第78話 最終決戦の火蓋を切る

 俺達はアルス村のダンジョンとは真逆に位置する村の外に集められていた。

 ここには分身したメイも含め、パーティ全員が揃っているが、キリュウさん以外の村人は一人もいない。


 俺が感じていた疑問はレオンも持っていたのか、彼はすぐさまキリュウさんに問い詰める。


「どうしてこんなところまで呼び出した? あの村で渡せば良いだろ?」


「はっ! ここで渡したい気分なんや! そんなに拍手喝采を受けたいんやったら別にあそこでもええけどな」


「別に……」


 それ以上レオンは何も言わなくなると、キリュウさんは片手で持っていた剣を振り上げる。


「ほな、始めるとするか! っつっても渡すだけやけどなっ!」


 スタスタと不規則な歩幅で俺に近づくキリュウさん。


「雰囲気台無しじゃない……」


「じゃな……」


 げんなり顔を浮かべるメイとネネ。

 しかし、そんな二人に対して俺はゴクリと唾を飲み込んでいた。


 ここまでの道は本当に長かったが、ようやく聖剣が手に入る……。


 俺はキリュウさんから聖剣を両手で受け取ると、彼はニッと満面な笑みを浮かべる。


「ふッ! 『お納めください』ってやっちゃな!」


 俺とアリシアで繫殖期を乗り越え、ブレス耐性のマントを貰った時と同じ言葉をかけてくれるキリュウさん。

 俺はその言葉にビリビリと鳥肌が立ち、心の底から嬉しさが込み上げてくる。

 俺は剣を包んでいた布をゆっくり取ると、聖剣の刀身が露わになる。


 これが「聖剣アロンダイト」……。

 ズシリと他の追随を許さない重さがあるだけじゃない。

 キリュウさんの想いも乗っているのか、この剣は物凄く熱いのだ。

 そして、刀身からはこんなに美しい剣が存在するのかと思うような見たことのない光を放っていた。

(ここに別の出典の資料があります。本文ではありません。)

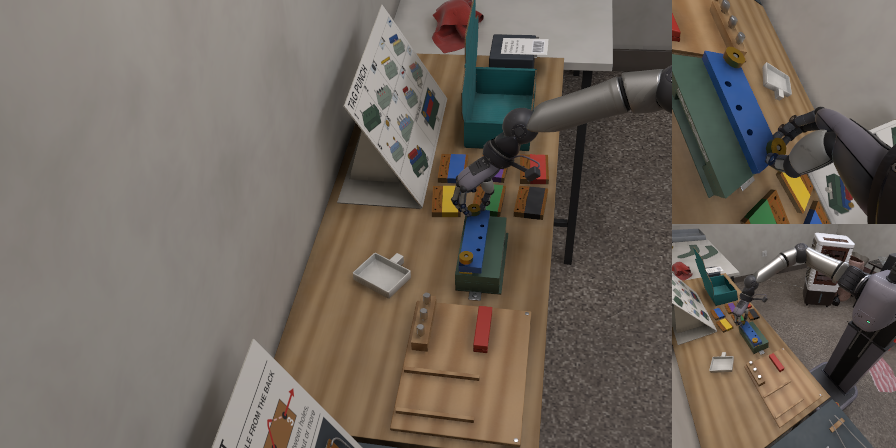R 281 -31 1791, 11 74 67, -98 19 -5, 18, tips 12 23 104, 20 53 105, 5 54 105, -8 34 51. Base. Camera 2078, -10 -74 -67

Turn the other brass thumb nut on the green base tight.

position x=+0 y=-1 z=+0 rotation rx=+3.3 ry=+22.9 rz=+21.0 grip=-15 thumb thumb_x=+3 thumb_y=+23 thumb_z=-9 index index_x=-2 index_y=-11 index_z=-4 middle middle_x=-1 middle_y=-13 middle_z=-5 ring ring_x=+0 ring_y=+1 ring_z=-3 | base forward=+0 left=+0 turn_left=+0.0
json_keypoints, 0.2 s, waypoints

 これなら普通の剣では耐えられなかったポイント・エージェンタ(真)の負荷にも耐えられるだろう。


「本当にありがとうございます! キリュウさん!」


 俺は深々と頭を下げると、キリュウさんはガッツポーズをする。


「おうっ!! 絶対その剣で魔王を倒せよっ!」


 その後も俺はしばらく聖剣の柄を握っていると、脳内に情報が流れてくる。


―――――――――――――――――――――――――――――――――――――

〇武器:聖剣アロンダイト

「聖剣エクスカリバー」と対をなす剣。この剣装備時に限り、スキル【二刀流】を使用可能。【勇者】が装備することで、魔王を討つ剣となる。

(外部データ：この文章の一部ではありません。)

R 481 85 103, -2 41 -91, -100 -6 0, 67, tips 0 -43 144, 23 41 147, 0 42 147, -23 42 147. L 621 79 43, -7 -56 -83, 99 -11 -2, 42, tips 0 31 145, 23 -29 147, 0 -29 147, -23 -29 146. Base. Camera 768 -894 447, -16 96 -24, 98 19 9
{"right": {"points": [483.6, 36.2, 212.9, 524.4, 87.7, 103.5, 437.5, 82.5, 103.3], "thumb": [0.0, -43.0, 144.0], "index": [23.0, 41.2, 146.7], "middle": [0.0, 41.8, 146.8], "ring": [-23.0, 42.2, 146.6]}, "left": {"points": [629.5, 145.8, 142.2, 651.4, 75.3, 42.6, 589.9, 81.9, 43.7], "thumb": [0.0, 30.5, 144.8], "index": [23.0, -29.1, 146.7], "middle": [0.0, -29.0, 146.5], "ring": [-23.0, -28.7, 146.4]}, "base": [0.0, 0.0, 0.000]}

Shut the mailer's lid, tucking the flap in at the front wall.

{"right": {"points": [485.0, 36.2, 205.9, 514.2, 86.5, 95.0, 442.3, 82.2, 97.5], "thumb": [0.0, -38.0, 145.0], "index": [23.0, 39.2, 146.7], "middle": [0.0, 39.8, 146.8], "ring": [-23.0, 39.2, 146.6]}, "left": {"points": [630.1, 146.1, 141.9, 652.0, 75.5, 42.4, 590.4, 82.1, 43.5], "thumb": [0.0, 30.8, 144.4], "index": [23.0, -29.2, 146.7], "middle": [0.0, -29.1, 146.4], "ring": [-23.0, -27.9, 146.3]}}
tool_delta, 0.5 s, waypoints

―――――――――――――――――――――――――――――――――――――


 二刀流スキルッ!

 二本の剣なら同時に装備出来るということか!

 これなら聖剣ともう一本の剣で戦いに参加できそうだぞ!


 しかし……。

 一通り聖剣の情報を確認した俺だが、気になる点が一つあった。


「ねぇ、レオン。『聖剣アロンダイト』を装備するのは俺で良いの?」


 俺はレオンに「聖剣アロンダイト」の情報を伝えるが、レオンは特段表情を変えることなく説明する。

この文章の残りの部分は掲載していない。